El bolso de la Reina

Esta semana, toda la prensa ha recogido una curiosa información sobre el lenguaje del bolso de la reina Isabel de Inglaterra.

La historia, desvelada por el historiador Hugo Vickers, no es nueva ni suya. La recogió como tal Bertrand Meyer, en 1991, en su libro “La Corte de Buckingham” (Javier Vergara Editor de Hachette). El señor Vickers tenía que haber tenido la honestidad de recordarlo. Obligado es.

El bolso de su Graciosa Majestad, de tan espectacular actualidad, siempre ha aparecido como una parte de la armonía cósmica de su cuerpo. El bolso puede considerársele como un miembro más de esa real figura. Como la corona cuando preside la apertura del Parlamento.

Cierto es que no es el bolso lo que importa sino el ojo que lo mira. Y si el ojo se posa sobre la soberana, el bolso siempre se encontrará en ella como parte de la verdad de su persona.

El bolso de la reina siempre ha sido “un secreto de Estado”. Lo que puede contener ese bolso, siempre de la firma Rayne, que aparece siempre colgado de su brazo derecho. Incluso cuando está en palacio ha sido objeto de permanente curiosidad.

Bertrand Meyer cuenta que un invitado a una recepción en Buckingham, se pasó todo el tiempo intentando conocer ese secreto. En un momento dado en el que la soberana abrió el bolso para sacar un pañuelo, descubrió con estupor que en el interior, aparte de ese pañuelo, solo había… galletas para sus famosos perros, los Colgi.

Un arzobispo tiene otra versión. Según la famosa y oscarizada actriz, Ellen Mirren, le contó que, encontrándose con la reina, se le abrió el bolso y parte del contenido se cayó al suelo. Su Reverendísima se agachó para recogerlo, descubriendo lo que había: dos lápices de labios, una polvera, un lapicero parker y unas gafas graduadas.
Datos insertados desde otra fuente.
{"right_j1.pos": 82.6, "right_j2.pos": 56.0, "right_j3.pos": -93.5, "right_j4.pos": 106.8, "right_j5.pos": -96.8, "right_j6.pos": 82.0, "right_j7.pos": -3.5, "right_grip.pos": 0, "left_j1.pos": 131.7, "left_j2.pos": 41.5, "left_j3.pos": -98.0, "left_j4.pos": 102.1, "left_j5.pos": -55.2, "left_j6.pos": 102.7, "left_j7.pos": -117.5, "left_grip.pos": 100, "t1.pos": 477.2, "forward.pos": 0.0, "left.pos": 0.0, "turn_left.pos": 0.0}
Bertrand Meryer y no Hugo Vickers, escribía en su libro “La Corte de Buckingham”, que la reina también utiliza el bolso para comunicarse con sus asistentes, sobre todo con el jefe de protocolo, durante las audiencias y las recepciones. Cuando decide librarse de algún invitado, no tiene más que cambiar el bolso de brazo para que la liberen. Y si es una audiencia o comida, lo coloca sobre la mesa. La reunión o el almuerzo ha terminado.

Tengo la satisfacción de haber coincidido varias veces con Su Majestad. Lo primero que me ha sorprendido es su estatura, la generosidad de su busto y la esplendidez de sus caderas. Las medidas físicas de la reina, solo la conocen sus modistos y Felipe Varela la de Letizia. Pero gracias al secretario privado de Isabel II, las facilitó recientemente cuando se decidió actualizar la figura de la soberana para el establecimiento de Madame Tussaud, en el museo Grevin de Londres.

Ellas son 1.60 de estatura, 91 de pecho /como muchas modelos) y 98 de cadera, con un solemne y real culo.

A propósito de estas medidas, ¿sabrá Letizia que la estatura de la reina Isabel, a la que visitara recientemente, es 6 de cm más baja que ella?

Cuando Su Majestad viaja al extranjero, siempre lleva parte de su tetera, su jarra, su té, su agua, su azúcar Barley y su almohada de plumas, también “un rosco”, donde colocar su real y espléndido culo en el sanitario de turno. Pura higiene.